Here’s a pragmatic way to decide whether rmw_swiftdds belongs in your evaluation:
- You need functional-safety alignment (or you expect to need it within 12–24 months)
- You’re fighting latency spikes in production
- You’re running AI-heavy workloads where CPU and memory bandwidth are precious
- You’re deploying to heterogeneous SoCs and want vendor support for those patterns
On the other hand, if your primary pain is WAN/fleet networking across sites, or cloud-native data routing, you may find that your architecture questions are bigger than DDS choice alone.
“People also ask” (the questions teams ask in real projects)
Is switching RMW risky for an existing ROS 2 product?
Switching RMW is often straightforward mechanically, but behaviorally it can expose assumptions you didn’t know you made—QoS defaults, discovery behavior, or message timing. Plan a staged rollout with side-by-side benchmarks.
Will a new RMW improve my AI inference accuracy?
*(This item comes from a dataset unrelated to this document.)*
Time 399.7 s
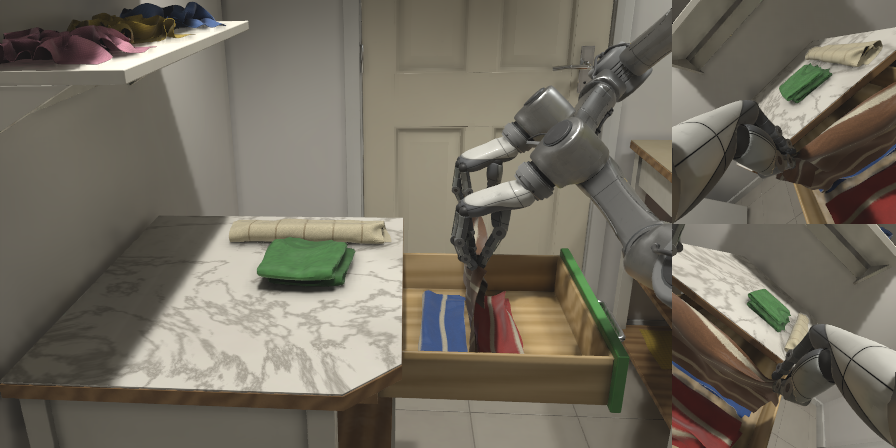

No. It improves the delivery of sensor data and control signals. What you often get is fewer dropped frames, more consistent timing, and more CPU headroom—which can indirectly improve end-to-end autonomy quality.
What’s the biggest mistake teams make when benchmarking middleware?
They benchmark a clean, idle system. Real robots run logging, monitoring, containers, and GPU workloads at the same time. Your benchmark should be noisy on purpose.
Next steps: how to evaluate RMW_SWIFTDDS without wasting a month
If you’re responsible for an AI robotics platform (or buying one), I’d run a two-week evaluation plan:
- Replicate your real node graph (or a close proxy) with realistic message sizes
- Test three modes: intra-process, shared memory, and zero-copy
- Capture tail latency under CPU contention (simulate inference load)
- Verify operational constraints: port ranges, discovery behavior, and security posture
- Decide based on worst-case behavior, not the best chart
For teams building intelligent automation systems, middleware isn’t a background detail anymore. It’s a competitive advantage when it reduces compute cost, stabilizes control, and supports safety expectations.
The big question I’d ask heading into 2026: as AI robots get more capable and more regulated, are you building on a communications layer that you can actually defend in a safety and reliability review?